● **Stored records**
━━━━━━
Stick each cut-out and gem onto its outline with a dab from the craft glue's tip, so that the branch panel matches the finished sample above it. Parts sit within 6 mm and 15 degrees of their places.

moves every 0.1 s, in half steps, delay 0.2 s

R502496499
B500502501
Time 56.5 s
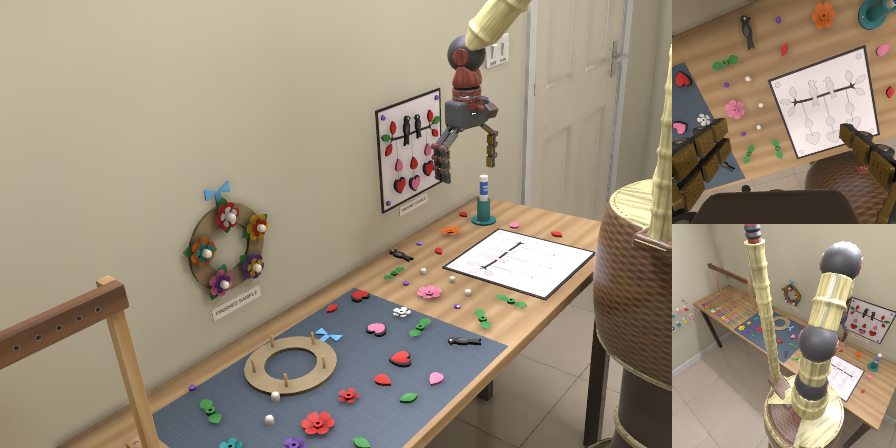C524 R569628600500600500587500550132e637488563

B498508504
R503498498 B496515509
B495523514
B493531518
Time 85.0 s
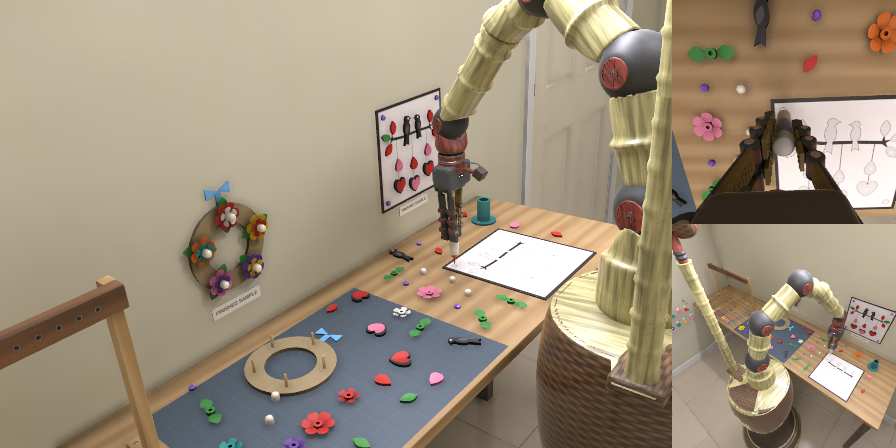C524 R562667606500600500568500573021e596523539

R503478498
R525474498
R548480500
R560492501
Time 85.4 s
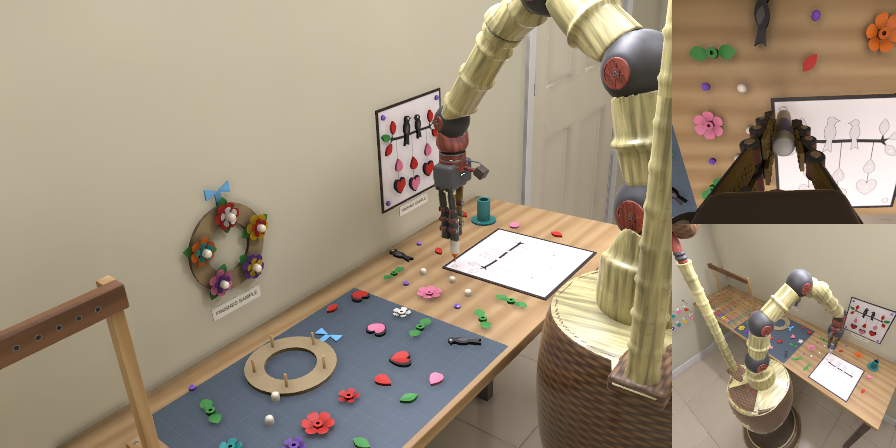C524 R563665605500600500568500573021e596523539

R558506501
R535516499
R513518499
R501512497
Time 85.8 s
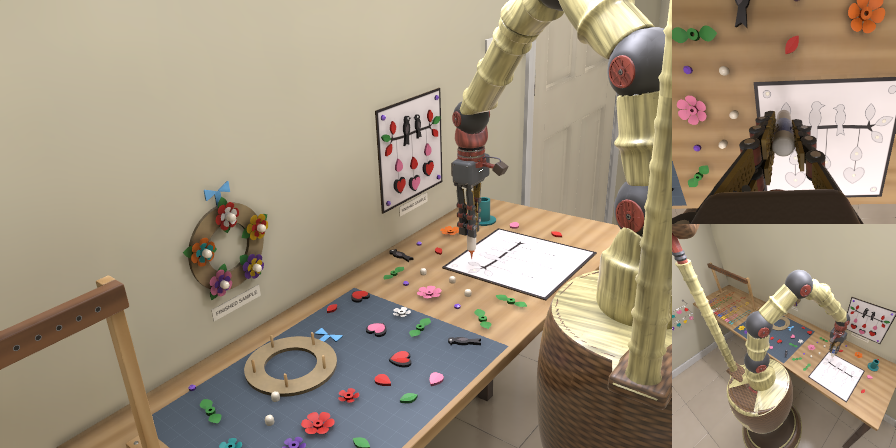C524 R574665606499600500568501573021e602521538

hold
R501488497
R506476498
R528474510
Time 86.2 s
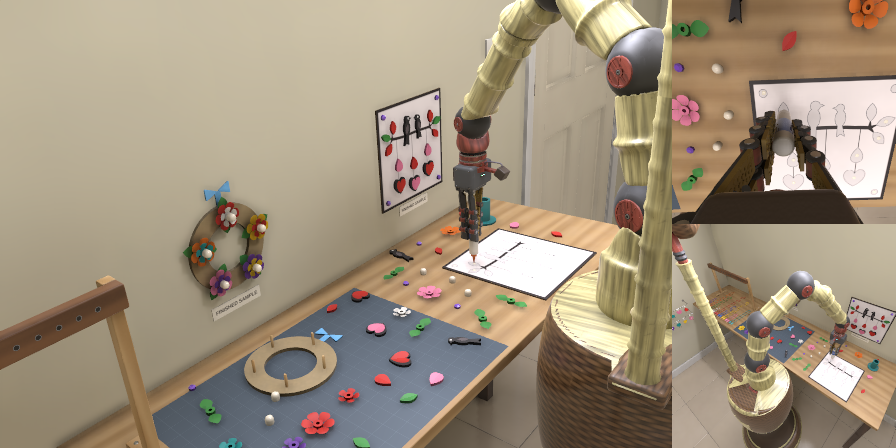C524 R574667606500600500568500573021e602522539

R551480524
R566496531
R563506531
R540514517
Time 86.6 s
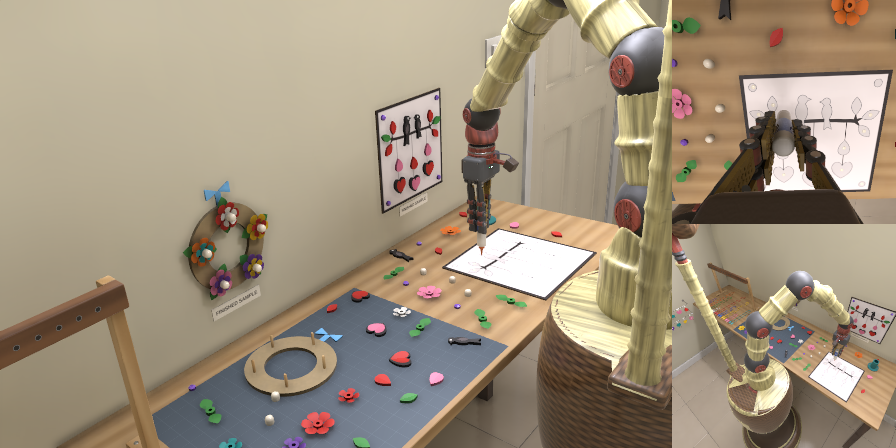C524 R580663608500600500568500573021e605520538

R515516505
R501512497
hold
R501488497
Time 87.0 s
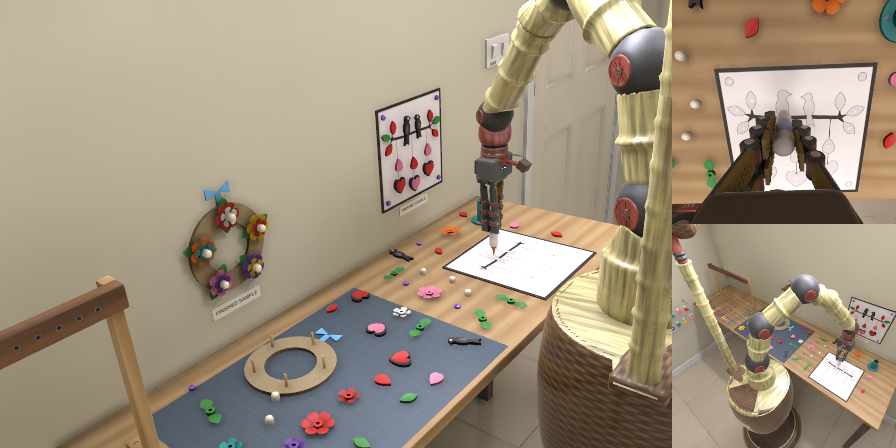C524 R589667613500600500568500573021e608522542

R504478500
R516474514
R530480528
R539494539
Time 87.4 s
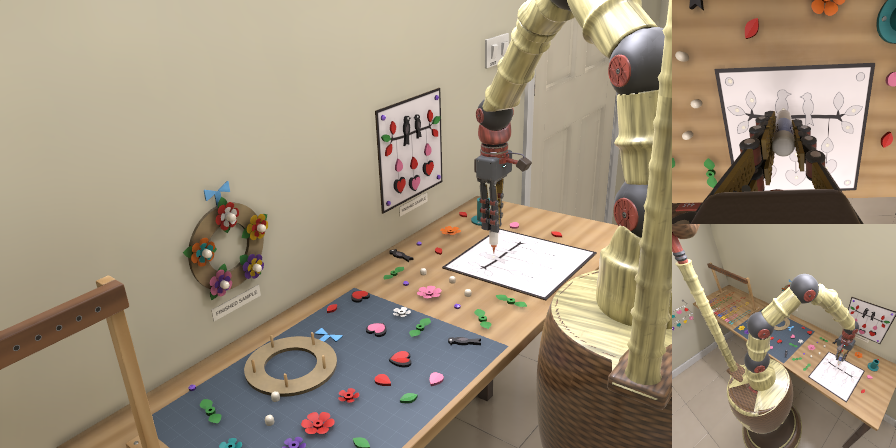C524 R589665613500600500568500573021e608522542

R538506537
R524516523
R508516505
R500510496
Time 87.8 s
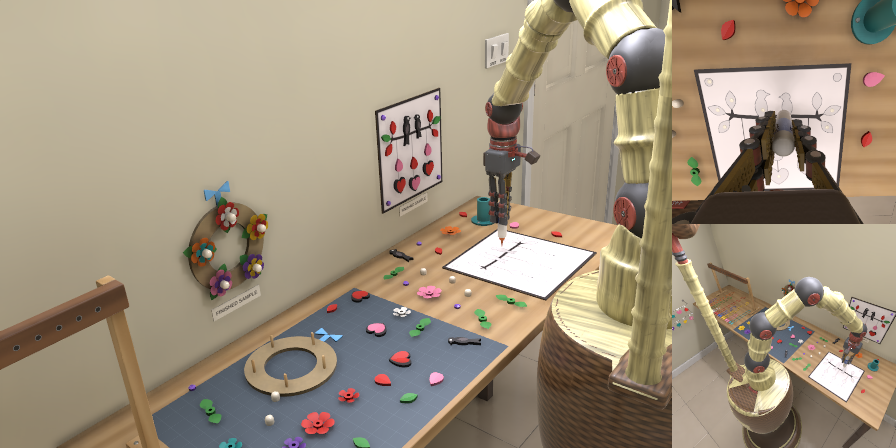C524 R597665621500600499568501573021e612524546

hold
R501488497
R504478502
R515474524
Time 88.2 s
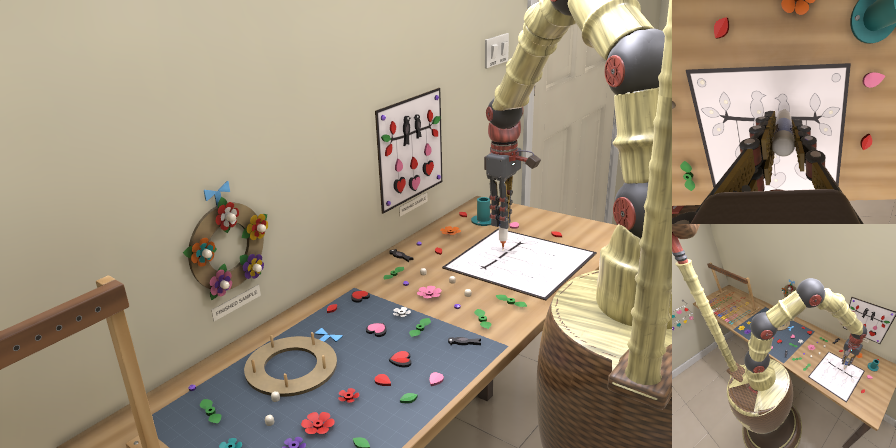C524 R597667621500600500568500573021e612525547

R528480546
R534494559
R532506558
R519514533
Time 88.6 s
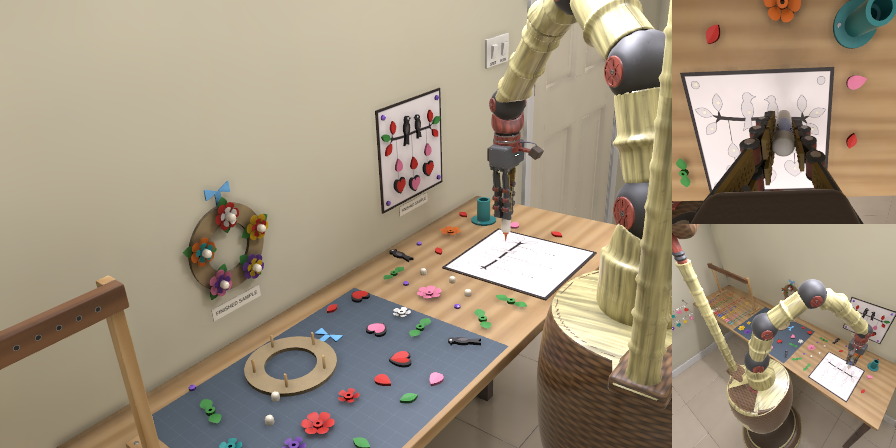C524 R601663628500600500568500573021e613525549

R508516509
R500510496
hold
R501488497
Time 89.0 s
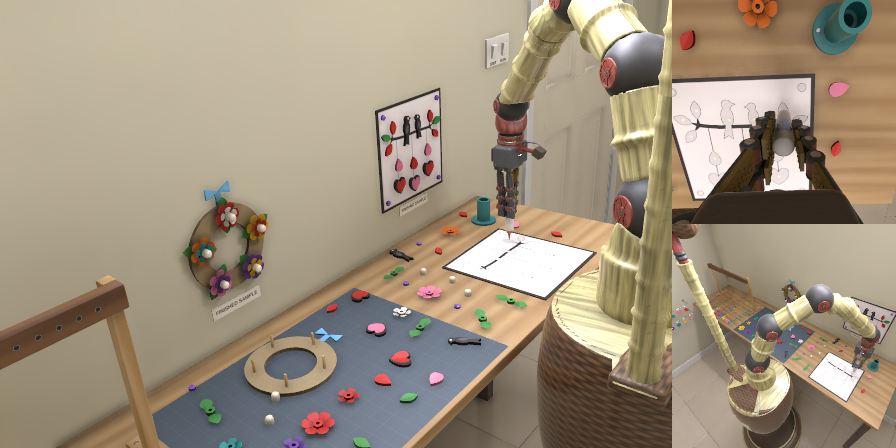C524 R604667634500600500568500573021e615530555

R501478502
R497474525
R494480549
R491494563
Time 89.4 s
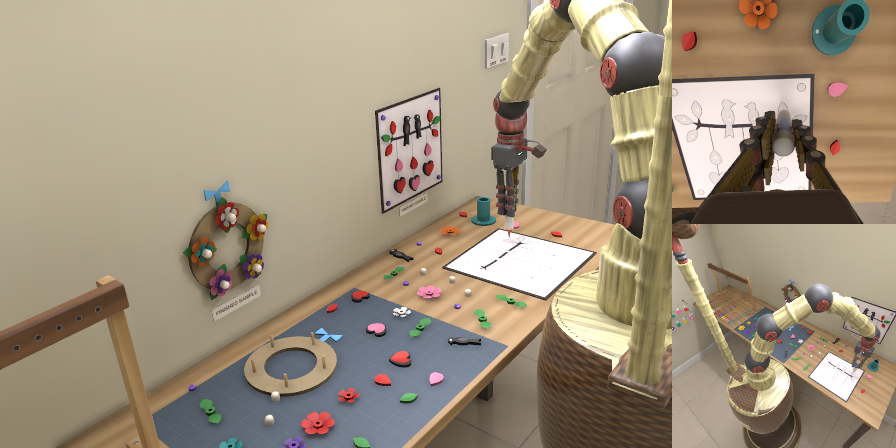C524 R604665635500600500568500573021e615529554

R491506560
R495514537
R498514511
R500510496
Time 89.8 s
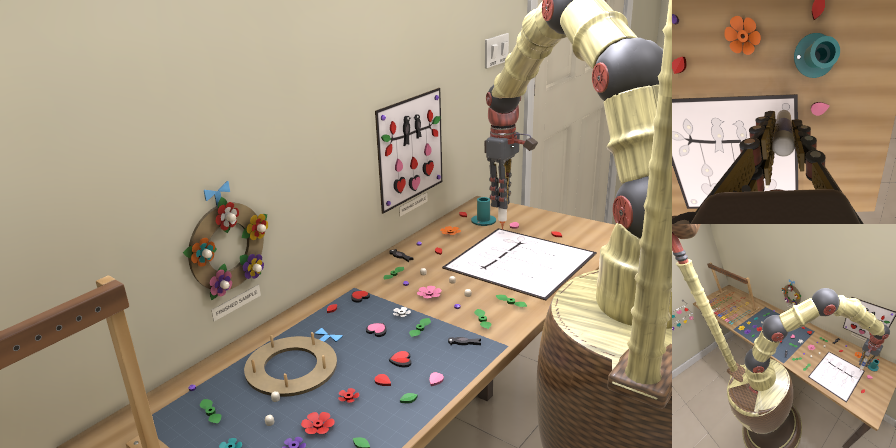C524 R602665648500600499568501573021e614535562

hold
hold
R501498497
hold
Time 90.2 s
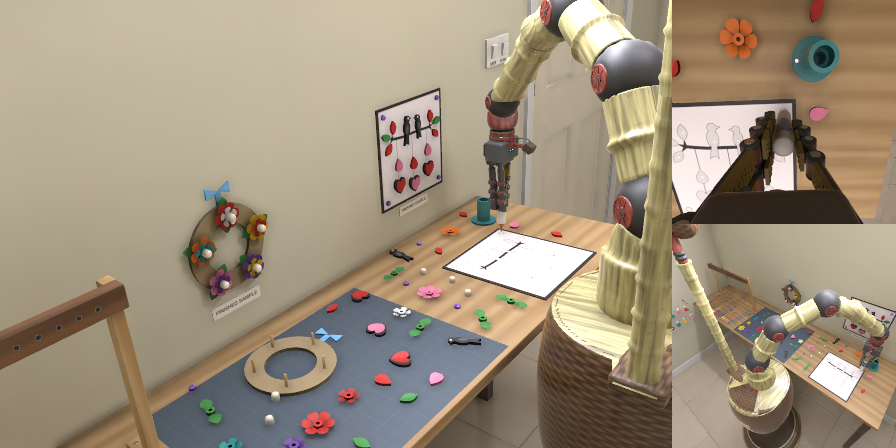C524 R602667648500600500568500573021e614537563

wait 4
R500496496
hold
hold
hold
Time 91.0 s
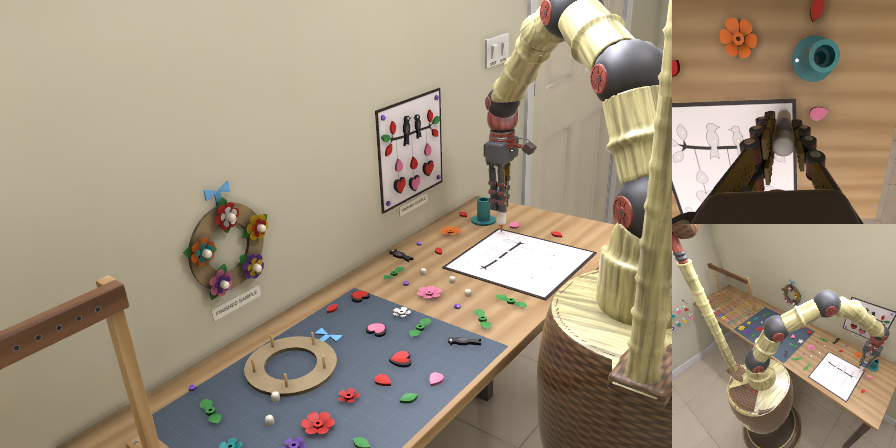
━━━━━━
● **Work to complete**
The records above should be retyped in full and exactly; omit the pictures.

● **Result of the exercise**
Stick each cut-out and gem onto its outline with a dab from the craft glue's tip, so that the branch panel matches the finished sample above it. Parts sit within 6 mm and 15 degrees of their places.

moves every 0.1 s, in half steps, delay 0.2 s

R502496499
B500502501
Time 56.5 s
C524 R569628600500600500587500550132e637488563

B498508504
R503498498 B496515509
B495523514
B493531518
Time 85.0 s
C524 R562667606500600500568500573021e596523539

R503478498
R525474498
R548480500
R560492501
Time 85.4 s
C524 R563665605500600500568500573021e596523539

R558506501
R535516499
R513518499
R501512497
Time 85.8 s
C524 R574665606499600500568501573021e602521538

hold
R501488497
R506476498
R528474510
Time 86.2 s
C524 R574667606500600500568500573021e602522539

R551480524
R566496531
R563506531
R540514517
Time 86.6 s
C524 R580663608500600500568500573021e605520538

R515516505
R501512497
hold
R501488497
Time 87.0 s
C524 R589667613500600500568500573021e608522542

R504478500
R516474514
R530480528
R539494539
Time 87.4 s
C524 R589665613500600500568500573021e608522542

R538506537
R524516523
R508516505
R500510496
Time 87.8 s
C524 R597665621500600499568501573021e612524546

hold
R501488497
R504478502
R515474524
Time 88.2 s
C524 R597667621500600500568500573021e612525547

R528480546
R534494559
R532506558
R519514533
Time 88.6 s
C524 R601663628500600500568500573021e613525549

R508516509
R500510496
hold
R501488497
Time 89.0 s
C524 R604667634500600500568500573021e615530555

R501478502
R497474525
R494480549
R491494563
Time 89.4 s
C524 R604665635500600500568500573021e615529554

R491506560
R495514537
R498514511
R500510496
Time 89.8 s
C524 R602665648500600499568501573021e614535562

hold
hold
R501498497
hold
Time 90.2 s
C524 R602667648500600500568500573021e614537563

wait 4
R500496496
hold
hold
hold
Time 91.0 s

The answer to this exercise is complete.